The year after they were hit by heavy floods, which at least helped wash some of the salt out of the soil; then there was a plague of rats, because so many of their natural predators had been killed by the cyclone.

Maung Hla owns 12 acres of land, more than most, although ownership is never clear-cut in a country where the military government nationalised all land in the 1960s.

"Looks can be deceiving in the delta," says Andrew Kirkwood, a long-standing aid worker in Burma who now runs LIFT, one of the trust funds through which different NGOs channel their development funding.

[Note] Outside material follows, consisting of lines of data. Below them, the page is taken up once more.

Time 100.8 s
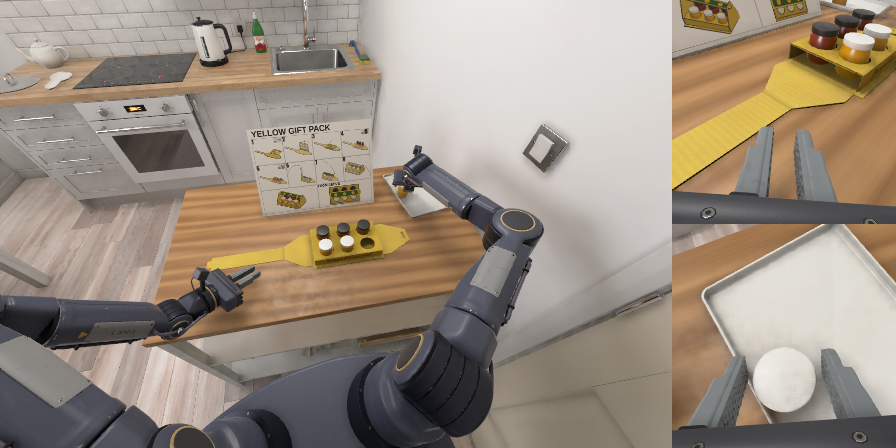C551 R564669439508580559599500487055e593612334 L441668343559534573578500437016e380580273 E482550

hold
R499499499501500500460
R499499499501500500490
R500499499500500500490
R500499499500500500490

"Especially now, it's very, very green, with lots of rice to be harvested. But we have to remember that 70% of people don't own any land. A great many of them live below the poverty line."

'Turning point'

The combined impact of sanctions and the military's xenophobia meant Burma received very little development aid in the past. It got just a tenth of the amount, per capita, that was given to neighbouring Laos, which also has an authoritarian government.

Image caption,
Work is under way to improve Burma's rice crop

Until this year only 60 international NGOs and UN agencies worked in Burma. The World Bank could not work in the country at all. This added to the dramatic impoverishment already inflicted by 50 years of military misrule.

The political changes of the past 18 months have transformed the aid environment; as sanctions have been lifted, most of the big Western donors have begun offering substantial assistance for the first time in more than a decade.

The European Union offered 150m euros ($199m; £122m) this year, nearly as much as it has given Burma over the previous 15 years. But the cyclone also had a big impact.

"Cyclone Nargis was a turning point," says Andreas List, head of the EU Office in Rangoon. "After it, the government realised they needed international help."

Andrew Kirkwood believes the impact was even greater - that the shock of the cyclone helped to persuade the military to accept reform.

"I personally think that the cyclone and the pouring in of assistance actually did contribute to the political process. It enabled some trust-building between the international community and the government," he says.

"The real challenge now is aid co-ordination. We're all looking to the government for their priorities. That dialogue is still in very early stages. But I don't think we could have conceived that this dialogue would have been taking place just two years ago."

Catching up

The projects we saw in the delta, funded by the EU but co-ordinated through LIFT, were modest, but tailored to the needs of the two villages still recovering from the destruction wreaked by the cyclone.

Image caption,
NGOs are introducing small but effective projects to help local people

In Pyin Ma Gone they have been experimenting with different strains of rice, seeing which produce greater yields in the sometimes salty soil. The erratic quality of seeds available to Burmese farmers in the past has given them much lower yields than in other Asian countries.

"There's another fight we are having," says U Hla Min, an expert in rice cultivation who is working in the villages. "Marketing."

Because of poor communication and transport links, in the past farmers had to sell their rice to visiting rice traders at whatever price the traders offered - often much lower than the market rate.

Now, with outside assistance, they have established a network for passing the latest market rates in towns like Bogale around all the villages, so they can demand a better price for their crop.

We watched villagers making clay stoves, using a more fuel-efficient design, which cuts firewood use down by 20%. This makes a big difference when fuel costs are a big chunk of household budgets, and should also reduce the felling of mangrove trees, which offer effective protection against cyclones.

What was so striking about these delta villages was how little they had. The help they are getting is the kind other poor communities around the world have been getting for decades. Now, for the first time, the people of Burma have an opportunity to start catching up.